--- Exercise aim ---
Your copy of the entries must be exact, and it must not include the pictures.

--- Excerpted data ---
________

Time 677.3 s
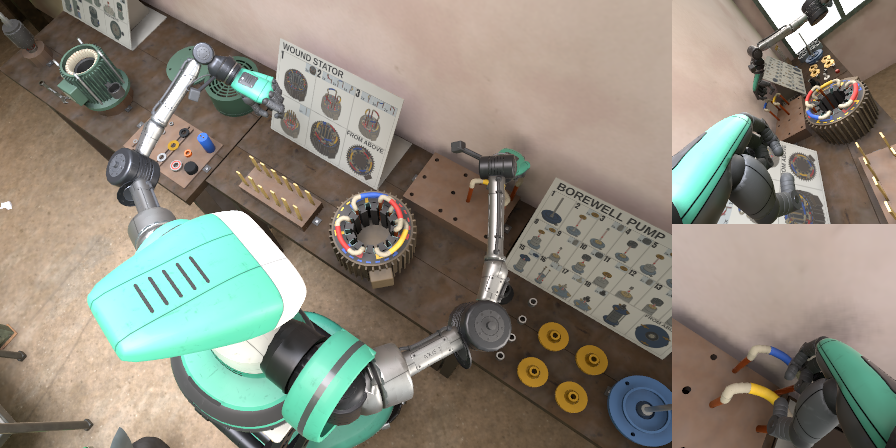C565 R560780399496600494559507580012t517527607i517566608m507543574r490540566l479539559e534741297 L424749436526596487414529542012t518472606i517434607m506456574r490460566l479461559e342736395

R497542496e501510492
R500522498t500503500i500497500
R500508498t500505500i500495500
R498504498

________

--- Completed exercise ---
Time 677.3 s
C565 R560780399496600494559507580012t517527607i517566608m507543574r490540566l479539559e534741297 L424749436526596487414529542012t518472606i517434607m506456574r490460566l479461559e342736395

R497542496e501510492
R500522498t500503500i500497500
R500508498t500505500i500495500
R498504498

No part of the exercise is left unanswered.